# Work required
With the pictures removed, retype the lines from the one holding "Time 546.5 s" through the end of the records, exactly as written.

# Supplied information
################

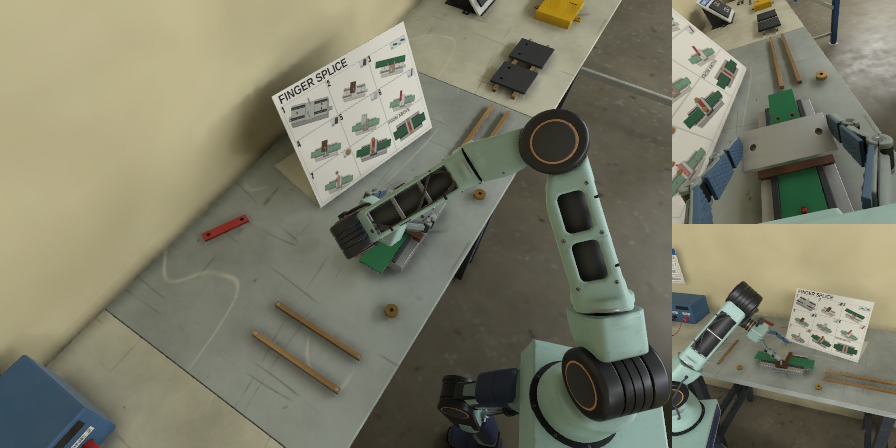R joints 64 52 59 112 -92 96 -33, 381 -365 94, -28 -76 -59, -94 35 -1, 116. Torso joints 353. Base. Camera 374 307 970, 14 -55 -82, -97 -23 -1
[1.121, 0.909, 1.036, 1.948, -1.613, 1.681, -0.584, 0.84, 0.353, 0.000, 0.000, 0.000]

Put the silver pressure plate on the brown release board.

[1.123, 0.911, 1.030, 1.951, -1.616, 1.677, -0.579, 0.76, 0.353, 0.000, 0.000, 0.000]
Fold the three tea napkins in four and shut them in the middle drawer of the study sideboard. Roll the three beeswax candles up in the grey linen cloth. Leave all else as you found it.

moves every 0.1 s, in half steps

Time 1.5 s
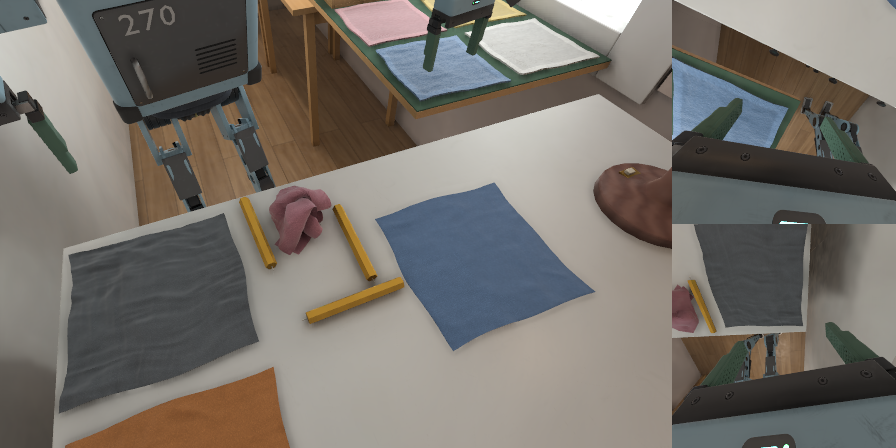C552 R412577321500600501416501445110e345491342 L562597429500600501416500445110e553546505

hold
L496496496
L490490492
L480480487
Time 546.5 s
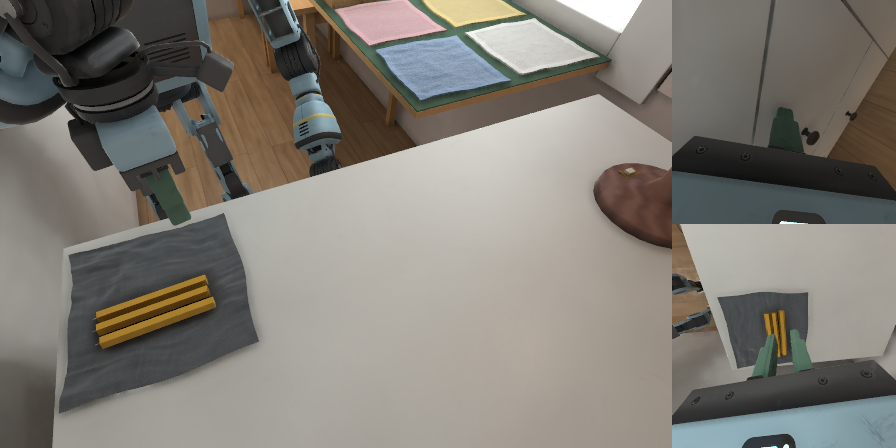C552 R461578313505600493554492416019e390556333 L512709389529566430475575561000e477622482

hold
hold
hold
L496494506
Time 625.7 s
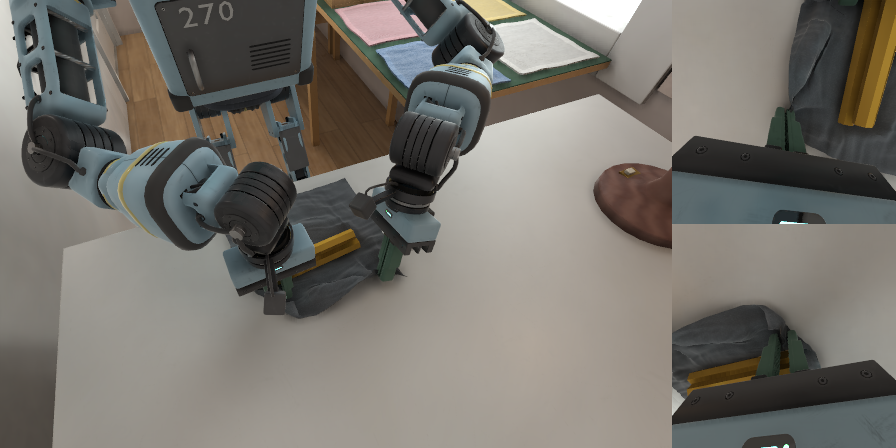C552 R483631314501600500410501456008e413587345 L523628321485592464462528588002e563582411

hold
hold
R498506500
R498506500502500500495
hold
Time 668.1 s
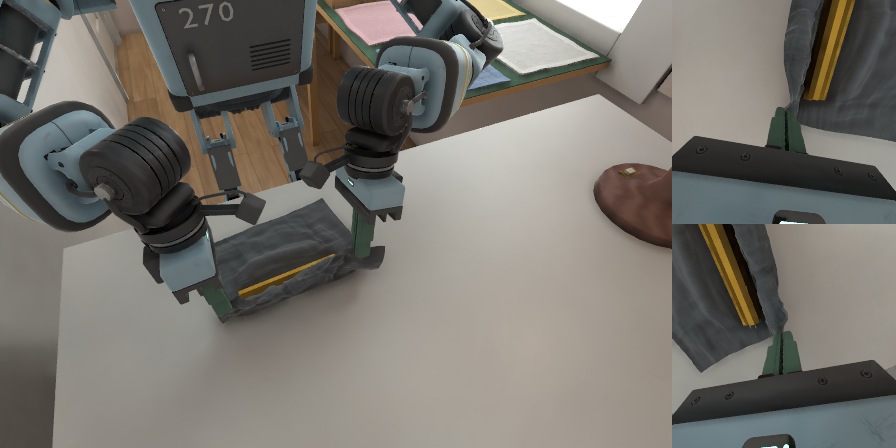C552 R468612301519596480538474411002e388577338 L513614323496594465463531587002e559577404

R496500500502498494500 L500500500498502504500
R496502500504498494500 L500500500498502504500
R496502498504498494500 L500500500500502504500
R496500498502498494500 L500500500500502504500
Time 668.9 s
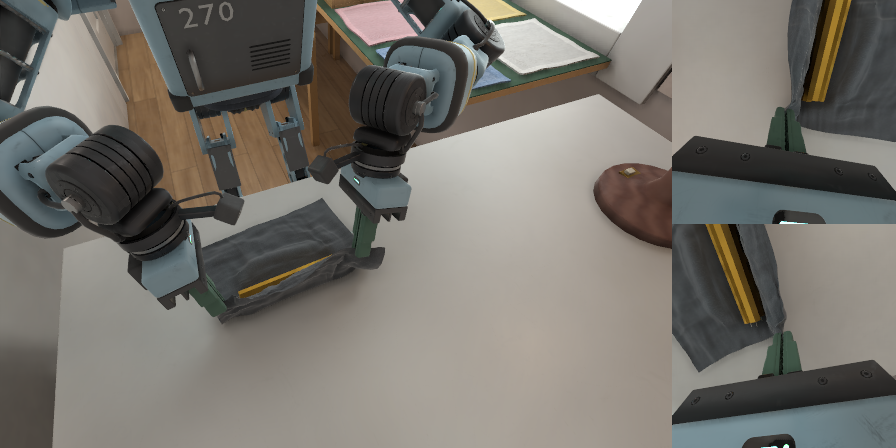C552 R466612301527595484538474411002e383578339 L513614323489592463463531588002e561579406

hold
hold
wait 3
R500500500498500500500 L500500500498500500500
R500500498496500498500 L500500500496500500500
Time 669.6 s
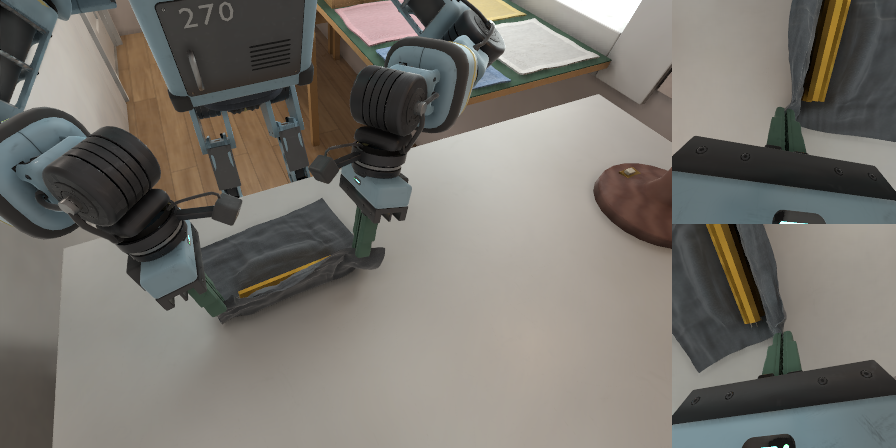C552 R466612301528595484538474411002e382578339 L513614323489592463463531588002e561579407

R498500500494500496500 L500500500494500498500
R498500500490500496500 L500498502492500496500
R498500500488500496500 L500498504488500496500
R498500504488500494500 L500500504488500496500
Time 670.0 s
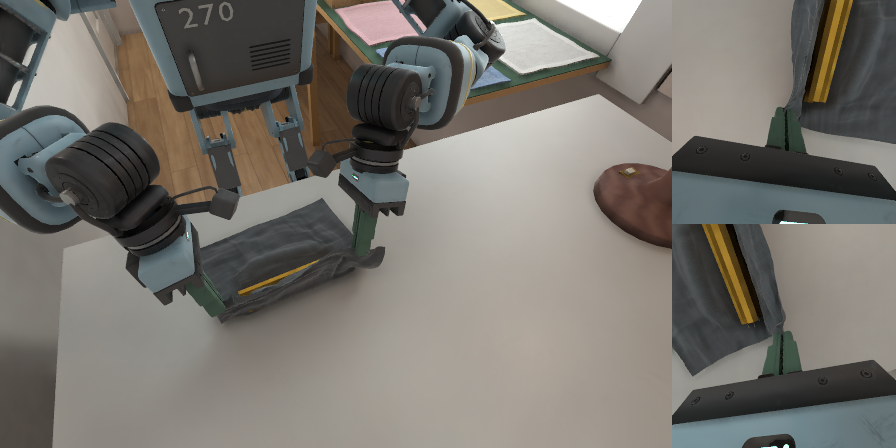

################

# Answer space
Time 546.5 s
C552 R461578313505600493554492416019e390556333 L512709389529566430475575561000e477622482

hold
hold
hold
L496494506
Time 625.7 s
C552 R483631314501600500410501456008e413587345 L523628321485592464462528588002e563582411

hold
hold
R498506500
R498506500502500500495
hold
Time 668.1 s
C552 R468612301519596480538474411002e388577338 L513614323496594465463531587002e559577404

R496500500502498494500 L500500500498502504500
R496502500504498494500 L500500500498502504500
R496502498504498494500 L500500500500502504500
R496500498502498494500 L500500500500502504500
Time 668.9 s
C552 R466612301527595484538474411002e383578339 L513614323489592463463531588002e561579406

hold
hold
wait 3
R500500500498500500500 L500500500498500500500
R500500498496500498500 L500500500496500500500
Time 669.6 s
C552 R466612301528595484538474411002e382578339 L513614323489592463463531588002e561579407

R498500500494500496500 L500500500494500498500
R498500500490500496500 L500498502492500496500
R498500500488500496500 L500498504488500496500
R498500504488500494500 L500500504488500496500
Time 670.0 s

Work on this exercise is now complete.